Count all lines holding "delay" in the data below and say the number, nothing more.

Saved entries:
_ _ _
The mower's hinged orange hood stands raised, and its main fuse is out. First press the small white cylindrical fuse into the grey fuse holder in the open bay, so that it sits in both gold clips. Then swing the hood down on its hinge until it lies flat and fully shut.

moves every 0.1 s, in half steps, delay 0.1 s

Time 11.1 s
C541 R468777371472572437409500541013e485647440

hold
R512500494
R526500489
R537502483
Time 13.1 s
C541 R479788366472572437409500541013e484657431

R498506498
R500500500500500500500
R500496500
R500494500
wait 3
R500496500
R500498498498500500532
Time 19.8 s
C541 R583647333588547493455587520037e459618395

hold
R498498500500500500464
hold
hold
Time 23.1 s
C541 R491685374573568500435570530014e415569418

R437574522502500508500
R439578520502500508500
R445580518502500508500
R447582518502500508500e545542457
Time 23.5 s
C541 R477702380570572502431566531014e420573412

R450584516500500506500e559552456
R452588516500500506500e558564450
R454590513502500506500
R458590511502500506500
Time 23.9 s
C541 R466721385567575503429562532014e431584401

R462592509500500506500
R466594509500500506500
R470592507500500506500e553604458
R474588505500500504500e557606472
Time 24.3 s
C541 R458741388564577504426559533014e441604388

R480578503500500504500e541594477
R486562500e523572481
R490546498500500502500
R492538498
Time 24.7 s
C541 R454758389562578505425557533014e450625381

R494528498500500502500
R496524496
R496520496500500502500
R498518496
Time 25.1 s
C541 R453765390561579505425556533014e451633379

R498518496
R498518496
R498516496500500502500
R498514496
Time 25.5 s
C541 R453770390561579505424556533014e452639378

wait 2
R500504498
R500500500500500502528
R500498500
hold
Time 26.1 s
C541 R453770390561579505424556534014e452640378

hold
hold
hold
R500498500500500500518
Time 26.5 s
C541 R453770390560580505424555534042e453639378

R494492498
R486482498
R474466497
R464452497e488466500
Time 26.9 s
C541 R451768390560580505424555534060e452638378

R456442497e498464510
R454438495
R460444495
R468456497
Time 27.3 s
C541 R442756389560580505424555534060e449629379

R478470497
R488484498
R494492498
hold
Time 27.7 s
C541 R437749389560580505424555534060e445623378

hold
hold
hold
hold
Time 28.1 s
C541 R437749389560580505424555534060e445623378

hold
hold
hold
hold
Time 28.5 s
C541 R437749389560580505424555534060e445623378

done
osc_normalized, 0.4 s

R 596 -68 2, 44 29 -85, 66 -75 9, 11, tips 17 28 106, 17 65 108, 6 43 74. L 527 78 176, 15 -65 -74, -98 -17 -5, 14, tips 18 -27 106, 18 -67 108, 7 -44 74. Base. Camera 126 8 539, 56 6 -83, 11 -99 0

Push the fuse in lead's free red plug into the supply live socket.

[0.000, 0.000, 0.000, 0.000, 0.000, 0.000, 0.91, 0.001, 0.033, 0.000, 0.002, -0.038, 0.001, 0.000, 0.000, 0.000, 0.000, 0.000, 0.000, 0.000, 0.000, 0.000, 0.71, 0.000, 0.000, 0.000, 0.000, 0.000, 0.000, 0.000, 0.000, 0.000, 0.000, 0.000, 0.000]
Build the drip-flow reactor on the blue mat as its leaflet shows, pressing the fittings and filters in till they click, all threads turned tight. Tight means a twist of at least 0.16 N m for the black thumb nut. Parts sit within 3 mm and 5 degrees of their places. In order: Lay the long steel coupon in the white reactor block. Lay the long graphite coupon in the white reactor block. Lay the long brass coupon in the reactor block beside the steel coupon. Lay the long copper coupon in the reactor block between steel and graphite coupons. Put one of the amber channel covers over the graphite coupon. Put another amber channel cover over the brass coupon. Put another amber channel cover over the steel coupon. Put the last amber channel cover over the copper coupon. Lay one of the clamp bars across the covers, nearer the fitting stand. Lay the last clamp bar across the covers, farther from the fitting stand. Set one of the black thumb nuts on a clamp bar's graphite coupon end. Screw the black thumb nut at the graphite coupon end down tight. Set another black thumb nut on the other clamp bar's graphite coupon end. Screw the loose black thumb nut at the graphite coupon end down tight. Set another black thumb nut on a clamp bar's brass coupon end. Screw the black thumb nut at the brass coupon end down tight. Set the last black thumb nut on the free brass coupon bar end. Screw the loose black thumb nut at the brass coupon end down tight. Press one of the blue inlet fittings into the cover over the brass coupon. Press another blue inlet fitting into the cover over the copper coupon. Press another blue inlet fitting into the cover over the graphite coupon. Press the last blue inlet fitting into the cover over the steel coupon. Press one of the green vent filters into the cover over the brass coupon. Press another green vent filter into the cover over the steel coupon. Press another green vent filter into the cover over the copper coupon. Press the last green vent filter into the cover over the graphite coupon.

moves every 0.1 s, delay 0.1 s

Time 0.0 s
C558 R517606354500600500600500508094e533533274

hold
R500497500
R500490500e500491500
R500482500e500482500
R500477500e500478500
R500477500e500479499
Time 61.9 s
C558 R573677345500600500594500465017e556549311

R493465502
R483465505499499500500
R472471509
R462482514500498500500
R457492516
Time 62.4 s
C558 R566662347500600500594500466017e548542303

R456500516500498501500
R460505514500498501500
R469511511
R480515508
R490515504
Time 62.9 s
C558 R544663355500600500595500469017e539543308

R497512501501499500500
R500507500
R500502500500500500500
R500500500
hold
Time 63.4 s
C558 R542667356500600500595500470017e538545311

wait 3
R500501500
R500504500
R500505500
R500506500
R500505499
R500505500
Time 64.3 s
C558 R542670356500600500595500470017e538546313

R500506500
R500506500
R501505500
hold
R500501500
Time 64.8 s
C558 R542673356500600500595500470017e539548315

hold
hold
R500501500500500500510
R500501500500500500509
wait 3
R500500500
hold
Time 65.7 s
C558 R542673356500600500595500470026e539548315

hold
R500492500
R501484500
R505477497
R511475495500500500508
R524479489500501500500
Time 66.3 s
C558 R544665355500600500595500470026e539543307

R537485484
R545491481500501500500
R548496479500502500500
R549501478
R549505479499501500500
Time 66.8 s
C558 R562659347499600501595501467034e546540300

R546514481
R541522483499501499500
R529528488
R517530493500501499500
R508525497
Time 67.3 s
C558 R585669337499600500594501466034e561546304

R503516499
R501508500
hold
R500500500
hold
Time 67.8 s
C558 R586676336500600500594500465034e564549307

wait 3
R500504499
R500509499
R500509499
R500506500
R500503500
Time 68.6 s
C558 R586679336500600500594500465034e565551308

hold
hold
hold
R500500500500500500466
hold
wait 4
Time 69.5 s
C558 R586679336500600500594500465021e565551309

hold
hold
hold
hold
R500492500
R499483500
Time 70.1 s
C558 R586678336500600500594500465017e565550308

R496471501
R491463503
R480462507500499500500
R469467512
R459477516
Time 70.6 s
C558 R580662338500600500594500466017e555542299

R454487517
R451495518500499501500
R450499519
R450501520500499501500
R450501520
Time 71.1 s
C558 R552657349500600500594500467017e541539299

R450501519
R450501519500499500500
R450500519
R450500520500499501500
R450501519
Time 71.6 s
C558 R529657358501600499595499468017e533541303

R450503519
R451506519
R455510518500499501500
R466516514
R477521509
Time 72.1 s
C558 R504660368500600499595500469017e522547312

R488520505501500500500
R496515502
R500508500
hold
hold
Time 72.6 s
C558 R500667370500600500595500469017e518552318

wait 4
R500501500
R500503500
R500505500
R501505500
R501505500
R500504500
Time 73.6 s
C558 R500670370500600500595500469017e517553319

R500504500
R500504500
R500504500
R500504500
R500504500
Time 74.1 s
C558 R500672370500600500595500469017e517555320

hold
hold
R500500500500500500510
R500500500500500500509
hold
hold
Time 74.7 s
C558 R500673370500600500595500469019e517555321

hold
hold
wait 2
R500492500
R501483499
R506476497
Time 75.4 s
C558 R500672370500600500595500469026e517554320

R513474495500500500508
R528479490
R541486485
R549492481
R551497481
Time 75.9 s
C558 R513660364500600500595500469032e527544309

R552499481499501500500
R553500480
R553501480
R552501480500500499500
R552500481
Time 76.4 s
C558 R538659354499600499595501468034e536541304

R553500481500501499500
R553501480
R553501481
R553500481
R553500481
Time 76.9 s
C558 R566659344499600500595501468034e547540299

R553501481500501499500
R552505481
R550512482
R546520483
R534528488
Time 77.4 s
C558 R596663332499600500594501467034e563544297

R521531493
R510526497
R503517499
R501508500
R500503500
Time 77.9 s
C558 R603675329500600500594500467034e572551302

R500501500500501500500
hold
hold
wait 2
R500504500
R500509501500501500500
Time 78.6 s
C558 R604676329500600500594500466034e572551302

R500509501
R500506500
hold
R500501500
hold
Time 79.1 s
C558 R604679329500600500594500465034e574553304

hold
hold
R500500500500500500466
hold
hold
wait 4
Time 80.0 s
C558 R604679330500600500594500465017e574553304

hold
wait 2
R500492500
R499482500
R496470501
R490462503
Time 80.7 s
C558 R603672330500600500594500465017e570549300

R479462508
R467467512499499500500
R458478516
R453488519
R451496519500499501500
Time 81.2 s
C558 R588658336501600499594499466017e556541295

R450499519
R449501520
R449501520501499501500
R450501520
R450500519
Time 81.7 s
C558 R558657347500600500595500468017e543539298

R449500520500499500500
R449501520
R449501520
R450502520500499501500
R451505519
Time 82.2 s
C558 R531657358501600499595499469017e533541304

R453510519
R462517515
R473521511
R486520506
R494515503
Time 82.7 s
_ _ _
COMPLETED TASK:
2